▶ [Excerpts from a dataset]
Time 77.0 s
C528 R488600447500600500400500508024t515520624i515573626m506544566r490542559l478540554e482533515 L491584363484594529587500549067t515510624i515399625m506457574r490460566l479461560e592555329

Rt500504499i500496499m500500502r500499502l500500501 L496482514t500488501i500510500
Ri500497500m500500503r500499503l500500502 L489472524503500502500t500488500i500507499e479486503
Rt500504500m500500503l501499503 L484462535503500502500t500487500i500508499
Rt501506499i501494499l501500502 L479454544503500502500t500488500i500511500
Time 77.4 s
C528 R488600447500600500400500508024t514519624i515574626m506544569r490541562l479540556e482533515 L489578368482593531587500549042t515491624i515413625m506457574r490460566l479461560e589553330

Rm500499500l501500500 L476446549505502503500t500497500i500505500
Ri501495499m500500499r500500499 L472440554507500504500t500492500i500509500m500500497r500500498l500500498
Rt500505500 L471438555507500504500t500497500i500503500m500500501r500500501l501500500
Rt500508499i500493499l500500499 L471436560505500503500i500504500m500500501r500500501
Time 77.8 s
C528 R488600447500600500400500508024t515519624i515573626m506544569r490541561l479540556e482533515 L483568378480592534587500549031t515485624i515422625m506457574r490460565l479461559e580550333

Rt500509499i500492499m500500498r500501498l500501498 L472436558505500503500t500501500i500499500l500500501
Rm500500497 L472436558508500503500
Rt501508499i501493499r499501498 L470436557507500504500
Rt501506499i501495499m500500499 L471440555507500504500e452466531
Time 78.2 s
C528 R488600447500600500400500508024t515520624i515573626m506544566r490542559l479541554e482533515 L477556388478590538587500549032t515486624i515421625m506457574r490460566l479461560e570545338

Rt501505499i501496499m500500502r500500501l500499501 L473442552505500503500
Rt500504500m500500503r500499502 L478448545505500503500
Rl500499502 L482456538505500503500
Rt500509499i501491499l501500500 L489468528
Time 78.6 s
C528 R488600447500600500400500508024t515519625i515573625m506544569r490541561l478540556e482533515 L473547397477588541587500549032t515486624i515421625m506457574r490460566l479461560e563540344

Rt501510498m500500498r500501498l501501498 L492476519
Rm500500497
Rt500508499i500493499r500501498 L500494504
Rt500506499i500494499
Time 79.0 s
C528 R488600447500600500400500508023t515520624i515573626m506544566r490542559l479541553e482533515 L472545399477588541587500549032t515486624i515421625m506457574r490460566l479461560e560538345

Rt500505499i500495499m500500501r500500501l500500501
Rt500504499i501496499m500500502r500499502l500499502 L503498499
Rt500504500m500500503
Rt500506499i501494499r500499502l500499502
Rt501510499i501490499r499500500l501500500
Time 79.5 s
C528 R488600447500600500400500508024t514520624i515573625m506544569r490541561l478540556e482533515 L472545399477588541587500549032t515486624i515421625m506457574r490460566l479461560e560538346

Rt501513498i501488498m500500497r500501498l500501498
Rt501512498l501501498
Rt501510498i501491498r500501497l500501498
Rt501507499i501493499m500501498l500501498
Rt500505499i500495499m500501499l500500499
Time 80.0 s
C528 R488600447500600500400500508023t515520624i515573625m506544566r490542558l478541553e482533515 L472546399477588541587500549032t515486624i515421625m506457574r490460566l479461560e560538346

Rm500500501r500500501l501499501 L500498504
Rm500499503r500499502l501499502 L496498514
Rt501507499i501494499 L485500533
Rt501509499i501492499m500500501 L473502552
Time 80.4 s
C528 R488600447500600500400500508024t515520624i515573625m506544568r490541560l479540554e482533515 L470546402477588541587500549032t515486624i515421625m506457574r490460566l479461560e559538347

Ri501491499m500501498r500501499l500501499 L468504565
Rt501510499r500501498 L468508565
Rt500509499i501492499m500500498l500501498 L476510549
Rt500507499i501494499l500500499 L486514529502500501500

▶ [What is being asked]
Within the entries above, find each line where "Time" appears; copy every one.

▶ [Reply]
Time 77.0 s
Time 77.4 s
Time 77.8 s
Time 78.2 s
Time 78.6 s
Time 79.0 s
Time 79.5 s
Time 80.0 s
Time 80.4 s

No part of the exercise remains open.